In the Solar System, about 98% of this effect is contributed by the orbital angular momenta of the four giant planets (Jupiter, Saturn, Uranus, and Neptune). The invariable plane is within 0.5° of the orbital plane of Jupiter, calculated at 0.3219°, and may be regarded as the weighted average of all planetary orbital and rotational planes.

Jupiter contributes the bulk of the Solar System's angular momentum, 60.3%. Then comes Saturn at 24.5%, Neptune at 7.9%, and Uranus at 5.3%. The Sun forms a counterbalance to all of the planets, so it is near the barycenter when Jupiter is on one side and the other three jovian planets are diametrically opposite on the other side, but the Sun moves to 2.17 away from the barycenter when all jovian planets are in line on the other side.

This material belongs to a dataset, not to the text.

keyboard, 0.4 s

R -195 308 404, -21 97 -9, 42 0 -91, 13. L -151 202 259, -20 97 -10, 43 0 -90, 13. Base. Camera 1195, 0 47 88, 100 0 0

The orbital angular momenta of the Sun and all non-jovian planets, moons, and small Solar System bodies, as well as the axial rotation momenta of all bodies, including the Sun, total only about 2%.

If all Solar System bodies were point masses, or were rigid bodies having spherically symmetric mass distributions, and further if there were no external effects due to the uneven gravitation of the Milky Way Galaxy, then an invariable plane defined on orbits alone would be truly invariable and would constitute an inertial frame of reference. But almost all are not, allowing the transfer of a very small amount of momenta from axial rotations to orbital revolutions due to tidal friction and to bodies being non-spherical. This causes a change in the magnitude of the orbital angular momentum, as well as a change in its direction (precession) because the rotational axes are not parallel to the orbital axes.

Nevertheless, these changes are exceedingly small compared to the total angular momentum of the system, which is very nearly conserved despite these effects. For almost all purposes, the plane defined from the giant planets' orbits alone can be considered invariable when working in Newtonian dynamics, by also ignoring the even tinier amounts of angular momentum ejected in material and gravitational waves leaving the Solar System, and the extremely small torques exerted on the Solar System by other stars passing nearby, Milky Way galactic tides, etc.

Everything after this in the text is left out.